Willem de Sitter and Albert Einstein discuss the equations governing the dynamics of the universe

In a pair of earlier posts I discussed mathematician Warren Weaver’s opening address at the 1947 RAND conference of social scientists, in which he suggested that all the attendees shared a devotion to the “rational life.” Weaver made it clear that what he meant by the “rational life” was not a strict rationalism, but a kind of searching, open-ended approach to analyzing questions that decision makers were compelled to answer whether they analyzed them or not.

Weaver’s interest in such problems appears to have been primarily prompted by his experience in World War II, dealing with conundrums in the design and selection of military equipment. Weaver confronted these problems, first as an overseer of research on “fire control” (gun-aiming) devices, and then as chief of an organization called the Applied Mathematics Panel. He was particularly impressed by a body of analytical techniques first developed in Britain by a statistician named L. B. C. Cunningham, and referred to as the “mathematical theory of combat” or “air warfare analysis.” In brief, Cunningham’s theory combined expressions describing the specifications of alternative weapons systems and equipment configurations, the tactics of attackers and defenders, and the vulnerability of targets, and used them to derive expectation values for victory in combat.

Various pursuit curves a fighter might follow in making an attack on a bomber.

Various pursuit curves a fighter might follow in making an attack on a bomber. The image links to a post with further context.

It is important to note that, although these expectation values might be checked against data from actual combat, they were not imagined to provide accurate predictions.
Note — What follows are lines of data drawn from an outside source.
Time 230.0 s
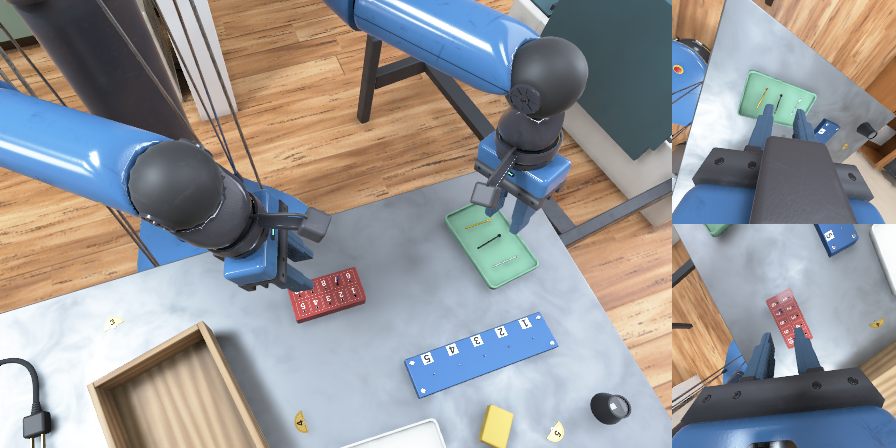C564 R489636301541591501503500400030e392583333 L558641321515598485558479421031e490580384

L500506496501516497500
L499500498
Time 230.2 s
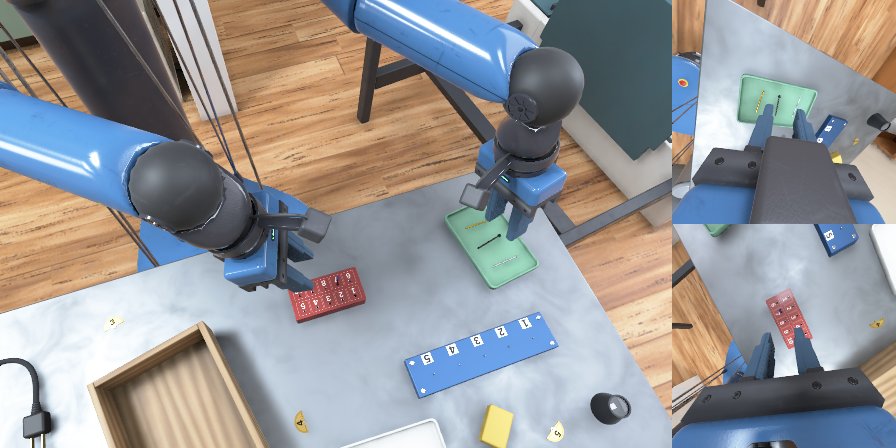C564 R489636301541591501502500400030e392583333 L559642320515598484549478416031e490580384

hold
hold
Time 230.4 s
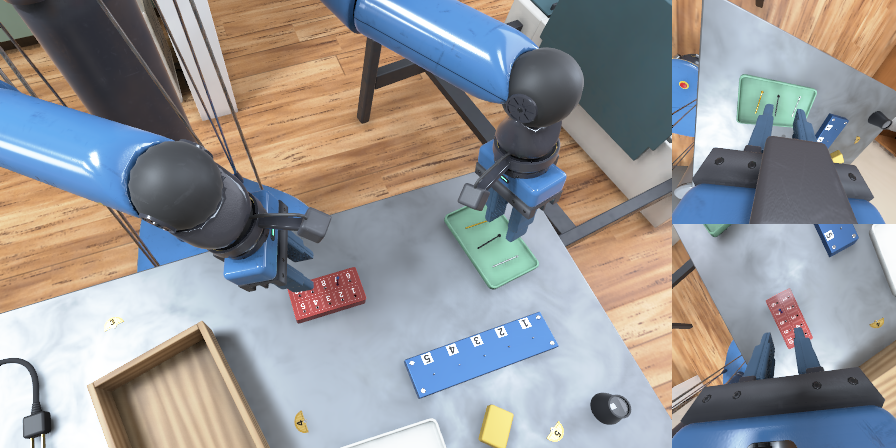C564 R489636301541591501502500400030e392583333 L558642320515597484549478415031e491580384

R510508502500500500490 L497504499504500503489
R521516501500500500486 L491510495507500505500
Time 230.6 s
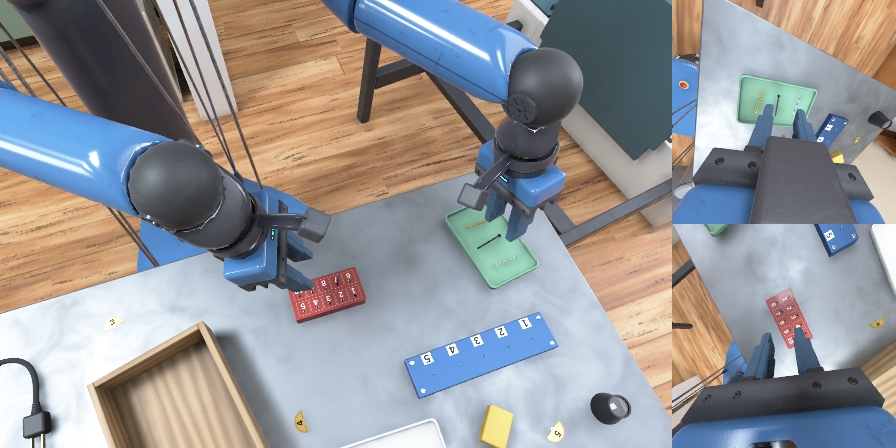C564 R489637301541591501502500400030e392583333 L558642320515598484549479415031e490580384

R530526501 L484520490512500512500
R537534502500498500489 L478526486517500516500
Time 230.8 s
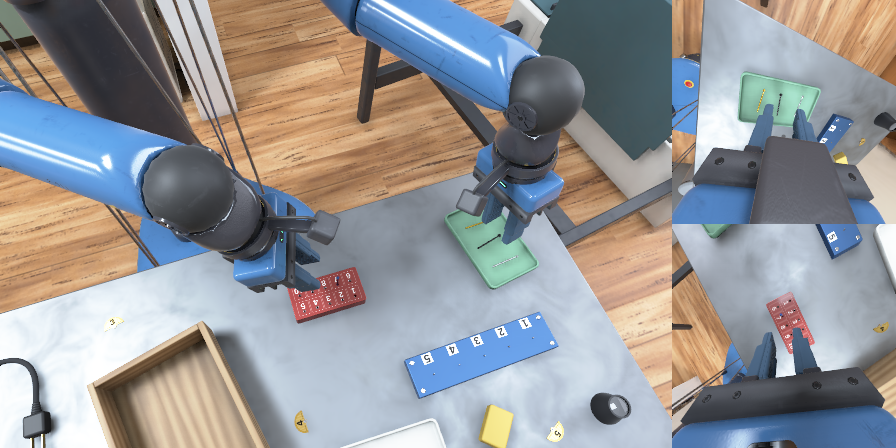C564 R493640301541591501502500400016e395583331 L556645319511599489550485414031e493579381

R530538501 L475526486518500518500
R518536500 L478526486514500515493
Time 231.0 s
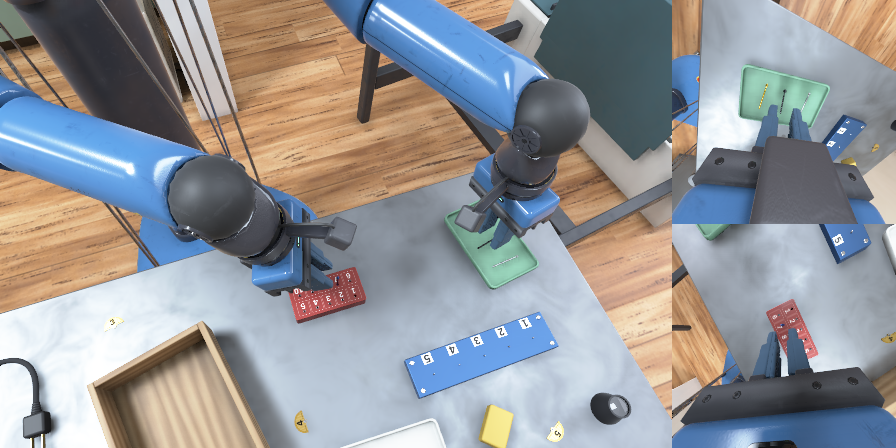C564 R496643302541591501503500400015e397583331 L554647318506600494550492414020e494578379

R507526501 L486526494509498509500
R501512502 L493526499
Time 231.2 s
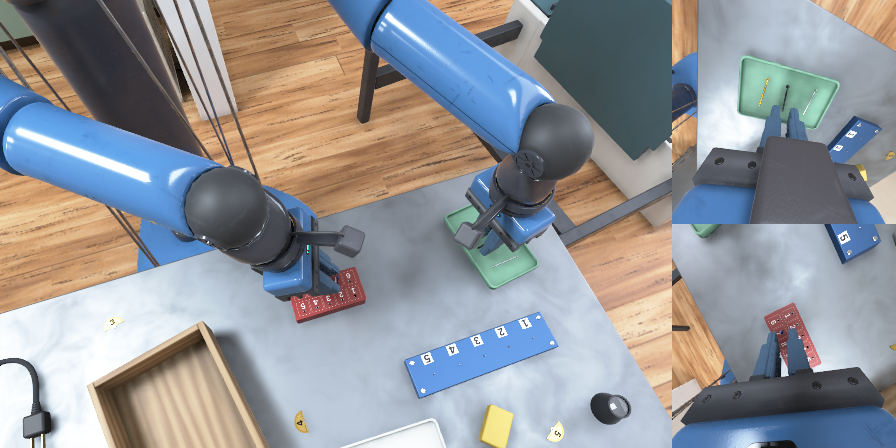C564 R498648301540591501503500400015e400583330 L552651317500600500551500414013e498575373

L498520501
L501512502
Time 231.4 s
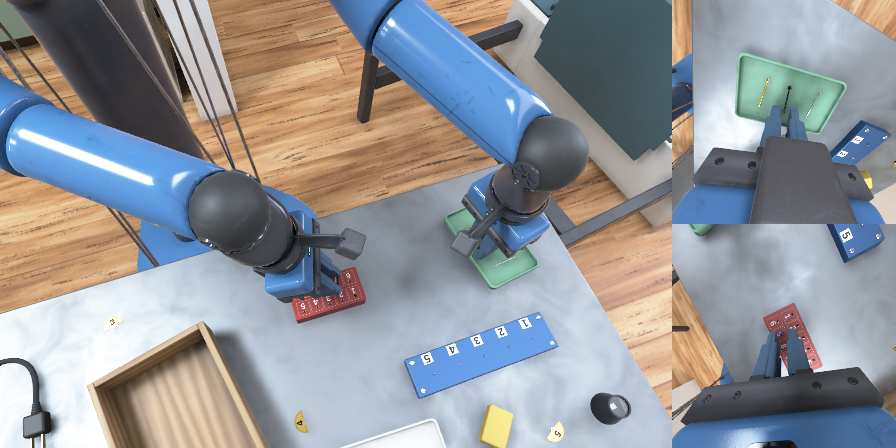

Rather, they provided a means of comparing different choices of design by making explicit and interrogating previously tacit assumptions that engineers made about the virtues of their various designs. When Weaver spoke, RAND was beginning to elaborate on these methods and to apply them to the design of more complex and prospective military technologies under the new label “systems analysis” (a label that would shift significantly in meaning in subsequent years).

To clarify the intellectual value of this analytical activity, Weaver compared its epistemology to the then-nascent field of relativistic cosmology.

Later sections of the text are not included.